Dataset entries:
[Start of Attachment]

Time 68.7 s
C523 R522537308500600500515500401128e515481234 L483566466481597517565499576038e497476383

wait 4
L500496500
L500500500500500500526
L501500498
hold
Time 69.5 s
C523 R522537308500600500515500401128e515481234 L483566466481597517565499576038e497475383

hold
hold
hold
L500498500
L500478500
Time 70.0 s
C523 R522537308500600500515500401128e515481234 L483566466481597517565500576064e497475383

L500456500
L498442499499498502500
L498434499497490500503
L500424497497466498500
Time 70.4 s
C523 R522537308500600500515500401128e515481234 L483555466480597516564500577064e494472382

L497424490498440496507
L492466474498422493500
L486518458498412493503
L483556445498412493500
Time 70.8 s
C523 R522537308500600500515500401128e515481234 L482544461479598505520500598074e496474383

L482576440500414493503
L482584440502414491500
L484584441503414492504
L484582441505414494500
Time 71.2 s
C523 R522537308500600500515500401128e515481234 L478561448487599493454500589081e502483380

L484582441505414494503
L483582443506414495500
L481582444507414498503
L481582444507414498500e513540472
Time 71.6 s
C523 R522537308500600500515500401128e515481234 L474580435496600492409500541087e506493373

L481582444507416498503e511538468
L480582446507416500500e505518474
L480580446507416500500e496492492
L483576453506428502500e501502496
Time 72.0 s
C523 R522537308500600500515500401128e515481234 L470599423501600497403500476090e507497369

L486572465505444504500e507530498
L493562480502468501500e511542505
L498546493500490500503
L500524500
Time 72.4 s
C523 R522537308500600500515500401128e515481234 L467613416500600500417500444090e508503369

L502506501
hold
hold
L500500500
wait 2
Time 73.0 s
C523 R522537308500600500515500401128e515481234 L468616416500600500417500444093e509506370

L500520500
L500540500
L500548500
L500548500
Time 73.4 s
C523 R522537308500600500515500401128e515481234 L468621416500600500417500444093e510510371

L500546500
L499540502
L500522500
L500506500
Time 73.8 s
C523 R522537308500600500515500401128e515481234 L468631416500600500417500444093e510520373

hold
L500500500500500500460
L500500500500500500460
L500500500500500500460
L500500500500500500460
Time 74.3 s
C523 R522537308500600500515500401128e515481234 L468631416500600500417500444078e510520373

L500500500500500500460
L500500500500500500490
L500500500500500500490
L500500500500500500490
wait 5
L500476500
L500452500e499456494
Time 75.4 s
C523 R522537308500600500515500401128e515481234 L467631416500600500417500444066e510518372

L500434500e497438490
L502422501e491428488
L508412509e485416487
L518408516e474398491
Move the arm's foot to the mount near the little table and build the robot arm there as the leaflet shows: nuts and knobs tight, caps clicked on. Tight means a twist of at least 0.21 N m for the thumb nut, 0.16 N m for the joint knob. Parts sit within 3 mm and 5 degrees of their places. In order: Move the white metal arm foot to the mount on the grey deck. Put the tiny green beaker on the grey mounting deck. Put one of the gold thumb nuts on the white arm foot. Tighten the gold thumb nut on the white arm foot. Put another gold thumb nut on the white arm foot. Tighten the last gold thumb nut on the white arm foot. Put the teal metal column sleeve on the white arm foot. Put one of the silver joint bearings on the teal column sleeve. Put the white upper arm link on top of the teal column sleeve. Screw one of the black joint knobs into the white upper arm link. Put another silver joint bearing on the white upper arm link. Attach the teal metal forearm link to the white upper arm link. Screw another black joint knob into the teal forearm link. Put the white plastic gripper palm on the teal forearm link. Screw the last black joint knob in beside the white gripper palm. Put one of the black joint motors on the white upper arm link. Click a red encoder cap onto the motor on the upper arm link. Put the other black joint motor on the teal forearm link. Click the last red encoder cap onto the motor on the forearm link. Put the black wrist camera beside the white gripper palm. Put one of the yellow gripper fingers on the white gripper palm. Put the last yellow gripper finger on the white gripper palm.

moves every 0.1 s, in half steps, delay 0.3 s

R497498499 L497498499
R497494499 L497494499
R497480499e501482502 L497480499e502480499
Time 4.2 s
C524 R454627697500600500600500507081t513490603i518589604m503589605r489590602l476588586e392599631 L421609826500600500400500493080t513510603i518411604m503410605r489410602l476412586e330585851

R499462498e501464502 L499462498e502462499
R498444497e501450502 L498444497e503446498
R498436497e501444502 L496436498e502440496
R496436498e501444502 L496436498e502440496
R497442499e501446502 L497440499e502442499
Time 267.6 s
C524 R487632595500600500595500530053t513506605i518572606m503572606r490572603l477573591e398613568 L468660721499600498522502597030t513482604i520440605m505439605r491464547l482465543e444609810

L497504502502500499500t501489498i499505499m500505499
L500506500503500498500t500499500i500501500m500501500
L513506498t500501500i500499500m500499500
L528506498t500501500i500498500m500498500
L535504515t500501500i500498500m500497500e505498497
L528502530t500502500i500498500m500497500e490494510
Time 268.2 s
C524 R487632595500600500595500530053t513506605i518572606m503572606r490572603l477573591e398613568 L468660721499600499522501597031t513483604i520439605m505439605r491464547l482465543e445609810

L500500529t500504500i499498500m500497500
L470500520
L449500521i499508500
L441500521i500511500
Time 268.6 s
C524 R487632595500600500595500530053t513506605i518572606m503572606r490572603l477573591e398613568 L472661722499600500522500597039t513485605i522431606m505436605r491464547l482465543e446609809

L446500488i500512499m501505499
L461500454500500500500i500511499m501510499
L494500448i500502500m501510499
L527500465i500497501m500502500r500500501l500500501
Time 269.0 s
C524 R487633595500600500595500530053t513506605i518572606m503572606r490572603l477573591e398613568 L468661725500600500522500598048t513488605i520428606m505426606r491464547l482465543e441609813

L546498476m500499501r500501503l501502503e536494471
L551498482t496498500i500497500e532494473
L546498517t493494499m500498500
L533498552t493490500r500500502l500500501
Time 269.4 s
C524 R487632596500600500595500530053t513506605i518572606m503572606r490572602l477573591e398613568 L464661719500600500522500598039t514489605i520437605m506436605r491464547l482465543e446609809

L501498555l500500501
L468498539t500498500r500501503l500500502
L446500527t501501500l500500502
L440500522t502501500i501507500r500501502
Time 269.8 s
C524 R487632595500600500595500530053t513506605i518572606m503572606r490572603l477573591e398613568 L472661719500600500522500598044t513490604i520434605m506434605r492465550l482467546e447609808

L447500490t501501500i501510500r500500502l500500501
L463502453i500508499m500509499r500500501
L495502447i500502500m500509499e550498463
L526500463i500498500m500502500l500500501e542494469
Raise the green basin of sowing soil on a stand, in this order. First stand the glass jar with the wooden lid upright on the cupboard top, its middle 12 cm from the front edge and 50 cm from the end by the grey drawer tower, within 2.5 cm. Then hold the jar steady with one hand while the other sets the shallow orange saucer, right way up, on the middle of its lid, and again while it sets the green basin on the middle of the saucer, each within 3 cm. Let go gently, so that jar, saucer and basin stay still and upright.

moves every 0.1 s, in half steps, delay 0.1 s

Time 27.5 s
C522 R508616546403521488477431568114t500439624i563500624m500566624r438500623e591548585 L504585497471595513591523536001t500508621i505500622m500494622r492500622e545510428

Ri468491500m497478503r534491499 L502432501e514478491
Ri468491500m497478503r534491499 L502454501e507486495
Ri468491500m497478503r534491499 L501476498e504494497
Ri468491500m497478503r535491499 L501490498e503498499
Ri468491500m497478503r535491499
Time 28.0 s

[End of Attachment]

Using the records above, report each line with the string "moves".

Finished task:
moves every 0.1 s, in half steps, delay 0.3 s
moves every 0.1 s, in half steps, delay 0.1 s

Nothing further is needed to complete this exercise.